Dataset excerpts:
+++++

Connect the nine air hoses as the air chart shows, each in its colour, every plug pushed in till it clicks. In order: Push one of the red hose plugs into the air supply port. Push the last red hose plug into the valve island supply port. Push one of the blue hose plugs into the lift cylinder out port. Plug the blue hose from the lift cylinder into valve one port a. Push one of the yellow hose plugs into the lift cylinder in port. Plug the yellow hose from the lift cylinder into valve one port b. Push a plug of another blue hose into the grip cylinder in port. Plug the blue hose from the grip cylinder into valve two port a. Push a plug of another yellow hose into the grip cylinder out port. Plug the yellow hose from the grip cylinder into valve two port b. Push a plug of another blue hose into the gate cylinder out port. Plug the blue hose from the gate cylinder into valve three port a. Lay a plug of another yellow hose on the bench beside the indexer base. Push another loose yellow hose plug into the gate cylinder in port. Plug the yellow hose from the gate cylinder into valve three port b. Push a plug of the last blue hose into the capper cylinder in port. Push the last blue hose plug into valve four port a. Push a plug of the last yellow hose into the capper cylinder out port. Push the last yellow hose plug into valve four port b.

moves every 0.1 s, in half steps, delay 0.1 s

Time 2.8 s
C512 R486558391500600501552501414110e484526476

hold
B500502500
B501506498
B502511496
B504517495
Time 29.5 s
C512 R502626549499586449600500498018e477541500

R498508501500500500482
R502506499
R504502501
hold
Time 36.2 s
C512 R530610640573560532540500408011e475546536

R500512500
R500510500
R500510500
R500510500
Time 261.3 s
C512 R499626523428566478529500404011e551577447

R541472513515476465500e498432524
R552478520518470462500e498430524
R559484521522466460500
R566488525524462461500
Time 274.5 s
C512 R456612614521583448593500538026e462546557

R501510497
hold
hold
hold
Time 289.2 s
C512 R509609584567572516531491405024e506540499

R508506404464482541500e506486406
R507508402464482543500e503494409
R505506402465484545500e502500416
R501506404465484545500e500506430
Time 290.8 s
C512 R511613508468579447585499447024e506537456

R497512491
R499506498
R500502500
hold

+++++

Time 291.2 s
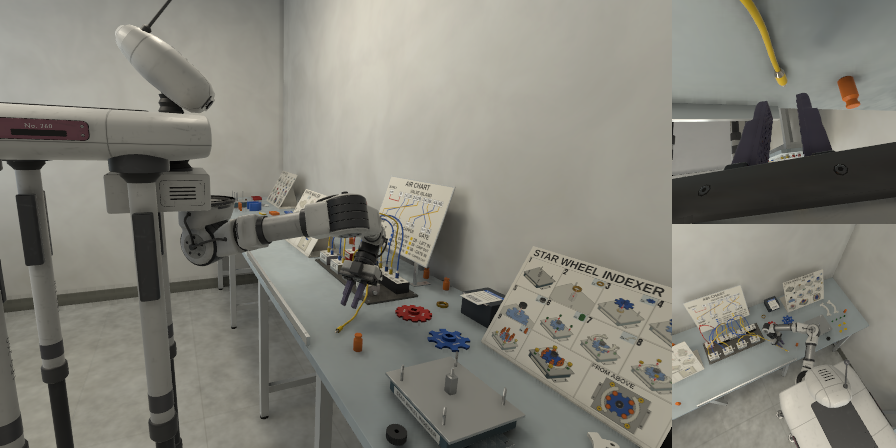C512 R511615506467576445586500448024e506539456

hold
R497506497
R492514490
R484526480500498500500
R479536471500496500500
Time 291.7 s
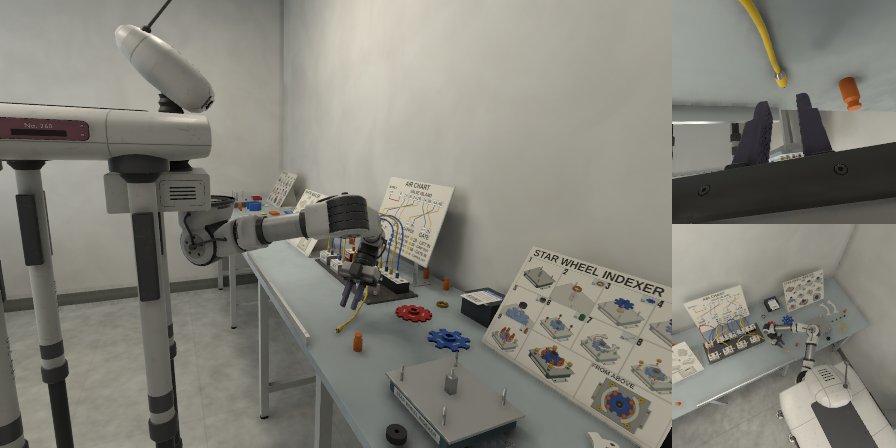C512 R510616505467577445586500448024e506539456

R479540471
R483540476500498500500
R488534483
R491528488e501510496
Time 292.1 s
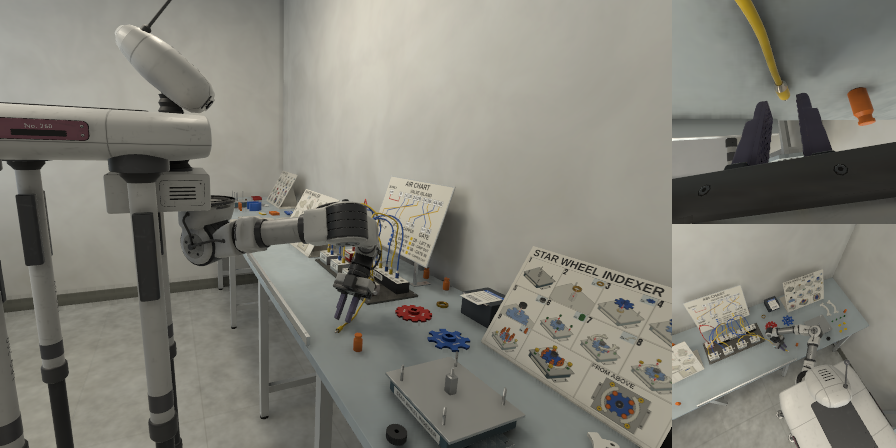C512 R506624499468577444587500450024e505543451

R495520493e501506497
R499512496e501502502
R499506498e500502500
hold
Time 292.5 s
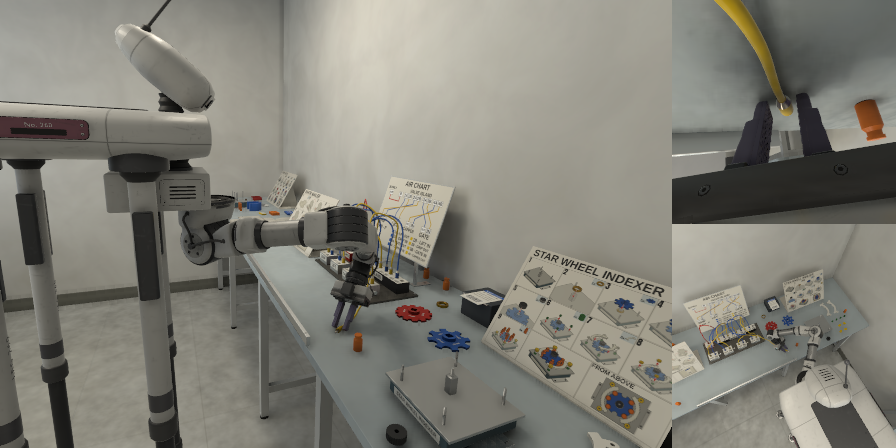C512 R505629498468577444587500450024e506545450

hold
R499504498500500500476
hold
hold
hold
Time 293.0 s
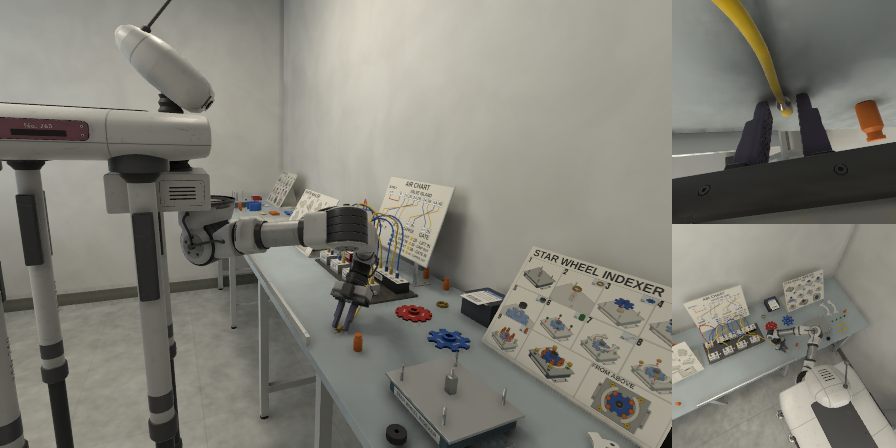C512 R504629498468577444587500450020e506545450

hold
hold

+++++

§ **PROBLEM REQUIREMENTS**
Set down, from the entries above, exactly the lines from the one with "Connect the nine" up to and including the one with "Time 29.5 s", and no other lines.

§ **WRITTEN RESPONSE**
Connect the nine air hoses as the air chart shows, each in its colour, every plug pushed in till it clicks. In order: Push one of the red hose plugs into the air supply port. Push the last red hose plug into the valve island supply port. Push one of the blue hose plugs into the lift cylinder out port. Plug the blue hose from the lift cylinder into valve one port a. Push one of the yellow hose plugs into the lift cylinder in port. Plug the yellow hose from the lift cylinder into valve one port b. Push a plug of another blue hose into the grip cylinder in port. Plug the blue hose from the grip cylinder into valve two port a. Push a plug of another yellow hose into the grip cylinder out port. Plug the yellow hose from the grip cylinder into valve two port b. Push a plug of another blue hose into the gate cylinder out port. Plug the blue hose from the gate cylinder into valve three port a. Lay a plug of another yellow hose on the bench beside the indexer base. Push another loose yellow hose plug into the gate cylinder in port. Plug the yellow hose from the gate cylinder into valve three port b. Push a plug of the last blue hose into the capper cylinder in port. Push the last blue hose plug into valve four port a. Push a plug of the last yellow hose into the capper cylinder out port. Push the last yellow hose plug into valve four port b.

moves every 0.1 s, in half steps, delay 0.1 s

Time 2.8 s
C512 R486558391500600501552501414110e484526476

hold
B500502500
B501506498
B502511496
B504517495
Time 29.5 s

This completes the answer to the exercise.